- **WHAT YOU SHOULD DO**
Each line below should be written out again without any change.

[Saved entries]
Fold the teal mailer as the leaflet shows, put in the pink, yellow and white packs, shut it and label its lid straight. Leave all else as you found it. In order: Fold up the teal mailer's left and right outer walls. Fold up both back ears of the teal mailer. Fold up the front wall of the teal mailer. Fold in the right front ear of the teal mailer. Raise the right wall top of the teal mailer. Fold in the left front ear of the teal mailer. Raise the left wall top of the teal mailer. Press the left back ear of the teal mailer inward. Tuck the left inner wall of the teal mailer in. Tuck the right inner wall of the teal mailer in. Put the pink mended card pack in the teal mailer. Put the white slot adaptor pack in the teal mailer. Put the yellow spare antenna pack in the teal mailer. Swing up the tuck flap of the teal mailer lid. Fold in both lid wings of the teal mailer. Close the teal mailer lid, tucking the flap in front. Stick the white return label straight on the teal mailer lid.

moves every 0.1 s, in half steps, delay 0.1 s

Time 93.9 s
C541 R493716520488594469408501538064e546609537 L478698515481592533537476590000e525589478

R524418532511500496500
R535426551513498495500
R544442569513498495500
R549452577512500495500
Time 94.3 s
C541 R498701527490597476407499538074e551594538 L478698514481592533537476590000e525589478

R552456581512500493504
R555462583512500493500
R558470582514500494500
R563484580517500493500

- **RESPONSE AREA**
Fold the teal mailer as the leaflet shows, put in the pink, yellow and white packs, shut it and label its lid straight. Leave all else as you found it. In order: Fold up the teal mailer's left and right outer walls. Fold up both back ears of the teal mailer. Fold up the front wall of the teal mailer. Fold in the right front ear of the teal mailer. Raise the right wall top of the teal mailer. Fold in the left front ear of the teal mailer. Raise the left wall top of the teal mailer. Press the left back ear of the teal mailer inward. Tuck the left inner wall of the teal mailer in. Tuck the right inner wall of the teal mailer in. Put the pink mended card pack in the teal mailer. Put the white slot adaptor pack in the teal mailer. Put the yellow spare antenna pack in the teal mailer. Swing up the tuck flap of the teal mailer lid. Fold in both lid wings of the teal mailer. Close the teal mailer lid, tucking the flap in front. Stick the white return label straight on the teal mailer lid.

moves every 0.1 s, in half steps, delay 0.1 s

Time 93.9 s
C541 R493716520488594469408501538064e546609537 L478698515481592533537476590000e525589478

R524418532511500496500
R535426551513498495500
R544442569513498495500
R549452577512500495500
Time 94.3 s
C541 R498701527490597476407499538074e551594538 L478698514481592533537476590000e525589478

R552456581512500493504
R555462583512500493500
R558470582514500494500
R563484580517500493500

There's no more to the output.